Come to Hell. There your daughter is waiting for you’ (116)? At this point
Yuzuki is still alive, so what does this refer to? And what is the nature of
the dark figure looming from above that the terrified apprentice sees? It is
not made clear, and our narrator does not, perhaps dare not, speculate.
One
circles round the supposed cluelessness of the narrator, never more apparently
evident than at the moment when he is fetched by Yuzuki’s pet monkey because,
as we suppose, she is being raped by a man, perhaps the High Lord himself, and
the narrator can nonetheless comment that she appears ‘alluring, quite unlike
her customary childish innocence’ (119). We might take the monkey’s distress as
a sign that something is wrong, but we should also bear in mind that the monkey
has been christened Yoshihide by the young Prince. When he protects his
mistress, is it because he is the avatar of his namesake, determined to keep
Yuzuki from forming a relationship or is it genuinely because she has been
assaulted. We infer the latter but it is never quite clear.
It is
shortly after this event that Yoshihide asks Horikawa to burn a nobleman’s
carriage and perhaps … as he has envisaged there being a woman inside … The story reaches its perhaps inevitable
climax when Horikawa grants Yoshihide’s request but burns Yuzuki alive in the
carriage, where she is joined by the monkey. Yoshihide the artist’s horror is
transformed into ecstasy at what he is witnessing.
The
Lord claims to have committed the deed to chastise Yoshihide for asking that a
carriage be burned with a human inside it, which might be true, though it may
be as much a convenient way of getting rid of Yuzuki. For the narrator,
Yoshihide exhibits a heart of stone in witnessing his daughter’s death and then
incorporating it into his art, yet the reader sees a man agonisingly torn
between the horror of the moment and the beauty he perceives in its ugliness,
father and artist somehow detached from one another.
And
that, perhaps, is where the weirdness lies in this story, not so much in the
outright horror of physical events, but in the glimpses we have into the
creative tumult that Yoshihide carries with him yet which he cannot articulate
simply as an act of imagination. For him it has to be real, no matter what the
cost.

It also depends, re the BBC readings, what translation is being read from. There are some truly dire translations. And it's a story where a translator could easily decide to de-emphasize the horrific/darker aspects through word choice. jeffv
ReplyDeleteI'm hoping it comes round again fairly soon as I'm now very curious about it. Either my memory is playing me false or it was definitely quite different in tone.

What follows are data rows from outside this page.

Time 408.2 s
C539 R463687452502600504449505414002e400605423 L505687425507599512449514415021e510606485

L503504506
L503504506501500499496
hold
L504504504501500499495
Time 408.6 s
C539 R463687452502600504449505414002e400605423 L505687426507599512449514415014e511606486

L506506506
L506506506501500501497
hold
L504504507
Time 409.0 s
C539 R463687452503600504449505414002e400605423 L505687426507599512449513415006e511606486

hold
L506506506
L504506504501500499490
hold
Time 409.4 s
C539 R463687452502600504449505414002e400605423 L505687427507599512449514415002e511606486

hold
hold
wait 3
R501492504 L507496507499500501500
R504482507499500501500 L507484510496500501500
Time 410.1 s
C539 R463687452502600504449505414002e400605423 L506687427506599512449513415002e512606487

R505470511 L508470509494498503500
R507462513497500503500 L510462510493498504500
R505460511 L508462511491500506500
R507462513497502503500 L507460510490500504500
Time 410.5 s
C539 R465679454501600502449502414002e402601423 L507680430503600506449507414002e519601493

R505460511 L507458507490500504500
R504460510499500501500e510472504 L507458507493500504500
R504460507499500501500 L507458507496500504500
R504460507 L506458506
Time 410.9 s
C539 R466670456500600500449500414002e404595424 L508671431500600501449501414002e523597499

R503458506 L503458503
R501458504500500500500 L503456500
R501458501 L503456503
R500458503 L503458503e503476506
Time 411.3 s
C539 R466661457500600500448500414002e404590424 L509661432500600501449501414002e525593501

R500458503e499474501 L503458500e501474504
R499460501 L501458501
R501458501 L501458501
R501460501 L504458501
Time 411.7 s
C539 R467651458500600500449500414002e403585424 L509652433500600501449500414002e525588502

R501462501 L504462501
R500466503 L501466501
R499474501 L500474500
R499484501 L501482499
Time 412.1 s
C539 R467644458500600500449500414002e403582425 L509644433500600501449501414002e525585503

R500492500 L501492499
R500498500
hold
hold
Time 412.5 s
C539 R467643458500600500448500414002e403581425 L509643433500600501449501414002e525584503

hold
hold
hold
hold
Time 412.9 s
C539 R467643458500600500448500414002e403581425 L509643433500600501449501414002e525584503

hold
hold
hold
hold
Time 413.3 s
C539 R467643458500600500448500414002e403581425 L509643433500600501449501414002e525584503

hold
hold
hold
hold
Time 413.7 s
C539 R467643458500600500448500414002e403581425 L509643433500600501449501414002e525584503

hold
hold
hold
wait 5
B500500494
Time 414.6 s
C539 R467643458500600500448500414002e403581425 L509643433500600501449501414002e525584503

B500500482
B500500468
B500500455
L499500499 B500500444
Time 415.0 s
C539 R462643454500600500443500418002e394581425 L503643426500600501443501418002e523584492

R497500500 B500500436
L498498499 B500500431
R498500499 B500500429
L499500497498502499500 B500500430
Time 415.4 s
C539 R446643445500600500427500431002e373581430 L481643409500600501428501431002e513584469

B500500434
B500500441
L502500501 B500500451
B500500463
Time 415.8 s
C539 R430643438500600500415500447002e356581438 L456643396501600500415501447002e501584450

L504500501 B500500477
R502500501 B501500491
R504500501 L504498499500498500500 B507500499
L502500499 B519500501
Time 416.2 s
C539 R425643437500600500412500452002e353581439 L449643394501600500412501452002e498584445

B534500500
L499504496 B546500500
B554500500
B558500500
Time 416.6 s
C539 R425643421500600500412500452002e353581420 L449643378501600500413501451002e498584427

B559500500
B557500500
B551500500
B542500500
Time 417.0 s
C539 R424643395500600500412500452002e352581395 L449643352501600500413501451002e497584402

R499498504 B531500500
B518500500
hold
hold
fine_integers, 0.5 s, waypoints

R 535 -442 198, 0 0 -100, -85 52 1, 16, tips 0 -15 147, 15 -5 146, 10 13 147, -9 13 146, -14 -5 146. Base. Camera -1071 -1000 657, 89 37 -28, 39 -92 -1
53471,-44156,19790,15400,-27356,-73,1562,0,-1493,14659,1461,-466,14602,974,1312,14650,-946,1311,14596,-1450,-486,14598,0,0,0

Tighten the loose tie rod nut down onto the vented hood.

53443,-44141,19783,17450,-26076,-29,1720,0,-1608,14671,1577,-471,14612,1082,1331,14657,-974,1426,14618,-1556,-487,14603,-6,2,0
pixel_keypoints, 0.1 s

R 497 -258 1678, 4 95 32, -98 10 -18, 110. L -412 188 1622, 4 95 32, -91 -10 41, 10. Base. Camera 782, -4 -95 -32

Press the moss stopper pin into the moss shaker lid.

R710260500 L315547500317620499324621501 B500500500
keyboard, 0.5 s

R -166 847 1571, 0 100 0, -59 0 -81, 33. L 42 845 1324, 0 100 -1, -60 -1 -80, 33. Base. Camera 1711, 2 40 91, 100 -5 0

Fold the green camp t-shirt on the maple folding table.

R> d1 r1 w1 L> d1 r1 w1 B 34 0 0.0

ReplyDeleteI too remember hearing the BBC reading of 'The Hell Screen' a few years back. I didn't recall any of the details until I read your post but do remember being a little underwhelmed by the climax. It seemed to build up a wonderfully fertile and exotic atmosphere for horror but didn't proceed in any of the directions I was anticipating.
ReplyDelete(Also, if I may bring a further Weird-related radio subject to your attention here, there is currently a documentary on Robert Aickman available on BBC4 - 'The Unsettled Dust: the Strange Stories of Robert Aickman' - presented by one of the League of Gentlemen, Jeremy Dyson.)